Kozin S V, Gerweck L E
Edwin L Steele Laboratory, Department of Radiation Oncology, Massachusetts General Hospital, Harvard Medical School, Boston 02114, USA.
Br J Cancer. 1998 May;77(10):1580-5. doi: 10.1038/bjc.1998.260.
Theory suggests that the transmembrane pH gradient may be a major determinant of the distribution of lipophilic weak electrolytes across the cell membrane. The present study evaluates the extent to which this factor contributes to pH-dependent changes in the cytotoxicity of two such chemotherapeutic drugs: chlorambucil and mitoxantrone. Experiments were performed with two cell types of the same origin but exhibiting different pH gradients at the same extracellular pH (pHe): CHO cells cultured under normal physiological conditions (pH 7.4) and acid-adapted cells obtained by culturing under low pH conditions (6.8). Over the pHe range examined (6.0-7.6), the difference between intracellular pH (pHi) and pHe increased with decreasing pHe. Acid-adapted cells were more resistant to acute changes in pHi than normal cells, resulting in substantially larger gradients in these cells.
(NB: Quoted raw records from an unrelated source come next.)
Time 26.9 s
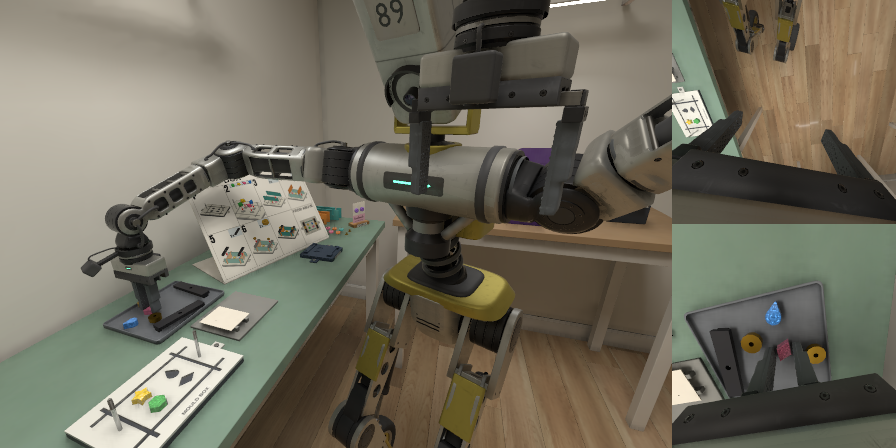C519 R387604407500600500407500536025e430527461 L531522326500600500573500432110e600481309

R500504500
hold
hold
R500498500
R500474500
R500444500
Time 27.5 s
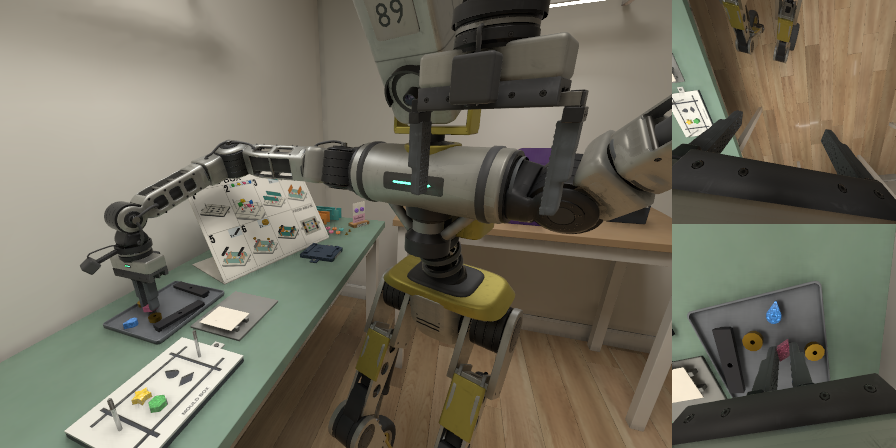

Drug cell survival curves were performed at pHe values of 6.4, 6.8 and 7.4. The cytotoxicity of chlorambucil, a weak acid, increased with decreasing pHe, and low pH-adapted cells were more sensitive than normal cells at the same pHe. In contrast, for the weak base, mitoxantrone, cytotoxicity increased with pHe and was more pronounced in normal cells. As predicted by the theory, the cytotoxicity of both drugs changed exponentially as a function of the pH gradient, regardless of cell type. For mitoxantrone, the rate of such change in cytotoxicity with the gradient was approximately two times greater than for chlorambucil. This difference is probably due to the presence of two equally ionizable crucial groups on mitoxantrone vs one group on chlorambucil. It is concluded that the cellular pH gradient plays a major role in the pH-dependent modulation of cytotoxicity in these weak electrolytes. The data obtained also suggest that a pronounced differential cytotoxicity may be expected in vivo in tumour vs normal tissue. In comparison with normal cells at a pHe of 7.4 (a model of cells in normal tissues), acid-adapted cells at a pHe of 6.8 (a model of cells distal from supplying blood vessels in tumours) were more sensitive to chlorambucil, with a dose-modifying factor of approximately 6, and were more resistant to mitoxantrone by a factor of 14.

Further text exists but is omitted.